October 08, 2006|By SLOANE BROWN

REWIND A FEW DECADES and you could've said Ladew Topiary Gardens was the cat's pajamas last weekend. But pajamas were scarcely the style. Instead, think lots of fringes and feathers, headbands and pearls as guests celebrated Ladew's 35th anniversary at a 1920s-themed gala. Party co-chairs Wendy Griswold, Dudley Mason and Susie Reichhart were completely flapper-ized.

"My signature thing is my fishnet stockings. I wear them to every event," announced Griswold, bedecked in a black feather boa.

Though most of the men went the present-day black tie route, there were a couple of exceptions. A pair of white spats was spotted stepping through the throng. And then there was Merrill Lynch financial adviser Henry Godfrey in an outrageous zoot suit -- black with red pinstripes.

"You gotta stand out," he said.

"I think it's all fabulous," said Paper Doll magazine home editor Chi Chi Bosworth. "I love the vintage dresses that people pulled out of mothballs."

"I just wore slinky. Slinky's close," Mayer Baker said, as she and her husband, Chesapeake Bay Foundation executive director Wil Baker, surveyed the scene. She opened her black satin trench coat to reveal a figure-hugging gold lace Dolce & Gabbana frock.

"It was a very long day today," said Meadowlark Washington, explaining why she came in a more current look -- chic black and white silk. In doing that, however, she unwittingly kept with the color scheme of the massive tent set up for dinner and dancing.

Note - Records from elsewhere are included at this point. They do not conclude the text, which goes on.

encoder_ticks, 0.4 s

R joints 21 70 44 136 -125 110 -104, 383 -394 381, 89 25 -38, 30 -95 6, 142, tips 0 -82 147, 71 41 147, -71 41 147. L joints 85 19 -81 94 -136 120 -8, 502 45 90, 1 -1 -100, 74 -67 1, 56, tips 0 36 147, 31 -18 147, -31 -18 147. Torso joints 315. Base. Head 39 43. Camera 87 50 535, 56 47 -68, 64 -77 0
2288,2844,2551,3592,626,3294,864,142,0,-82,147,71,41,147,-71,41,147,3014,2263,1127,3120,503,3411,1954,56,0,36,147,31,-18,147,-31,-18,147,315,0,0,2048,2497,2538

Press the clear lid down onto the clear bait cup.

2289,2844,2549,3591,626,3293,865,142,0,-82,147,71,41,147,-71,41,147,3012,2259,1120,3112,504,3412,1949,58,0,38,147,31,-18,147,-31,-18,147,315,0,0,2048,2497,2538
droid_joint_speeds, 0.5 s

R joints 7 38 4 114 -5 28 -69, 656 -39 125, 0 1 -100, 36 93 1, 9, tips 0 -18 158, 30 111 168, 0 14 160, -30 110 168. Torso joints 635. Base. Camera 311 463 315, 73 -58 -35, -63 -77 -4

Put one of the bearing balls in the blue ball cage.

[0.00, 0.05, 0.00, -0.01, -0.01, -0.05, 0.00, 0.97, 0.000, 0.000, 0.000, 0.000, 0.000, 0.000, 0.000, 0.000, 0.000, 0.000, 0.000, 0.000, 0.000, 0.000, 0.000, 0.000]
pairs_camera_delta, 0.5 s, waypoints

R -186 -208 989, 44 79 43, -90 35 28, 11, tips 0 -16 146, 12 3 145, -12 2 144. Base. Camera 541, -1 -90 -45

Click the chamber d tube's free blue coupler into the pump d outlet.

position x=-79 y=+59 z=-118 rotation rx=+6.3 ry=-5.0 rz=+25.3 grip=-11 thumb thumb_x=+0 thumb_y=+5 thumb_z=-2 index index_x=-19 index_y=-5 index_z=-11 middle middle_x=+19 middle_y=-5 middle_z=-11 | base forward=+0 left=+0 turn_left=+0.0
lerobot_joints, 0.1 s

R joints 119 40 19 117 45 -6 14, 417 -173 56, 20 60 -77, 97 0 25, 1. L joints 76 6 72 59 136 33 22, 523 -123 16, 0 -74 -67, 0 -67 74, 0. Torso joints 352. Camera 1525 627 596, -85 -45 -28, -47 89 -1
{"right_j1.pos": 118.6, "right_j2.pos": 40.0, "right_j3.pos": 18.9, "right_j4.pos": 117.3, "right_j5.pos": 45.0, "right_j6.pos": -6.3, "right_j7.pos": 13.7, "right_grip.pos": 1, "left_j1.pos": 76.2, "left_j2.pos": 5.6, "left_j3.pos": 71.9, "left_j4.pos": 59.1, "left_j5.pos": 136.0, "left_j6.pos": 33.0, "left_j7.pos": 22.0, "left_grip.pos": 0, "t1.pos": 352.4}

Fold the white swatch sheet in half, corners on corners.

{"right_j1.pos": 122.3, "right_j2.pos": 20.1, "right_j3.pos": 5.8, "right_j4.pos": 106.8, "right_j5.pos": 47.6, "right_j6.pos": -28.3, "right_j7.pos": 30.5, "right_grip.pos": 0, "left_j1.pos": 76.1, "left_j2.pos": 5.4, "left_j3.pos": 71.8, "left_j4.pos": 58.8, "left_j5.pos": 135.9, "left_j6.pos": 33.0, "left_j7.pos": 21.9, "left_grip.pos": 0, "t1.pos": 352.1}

It was draped in white, with swags of black, and there were black and white arrangements of flowers and feathers everywhere. Black wire chandeliers swung overhead, as folks swung themselves on the black-and- white dance floor below.

A DRINK WITH ANN COSTLOW

From stockbroker to crepe maker

Ann Costlow had what many would consider a dream job as a successful stockbroker in Baltimore, when she quit the business in 2002 and decided to open a creperie. Sofi's Crepes -- named for Costlow's late bearded collie -- opened next to the Charles Theatre on Charles Street in March 2004. Costlow, 48, is divorced, and lives in Cedarcroft with a Bernese Mountain dog named Caddie.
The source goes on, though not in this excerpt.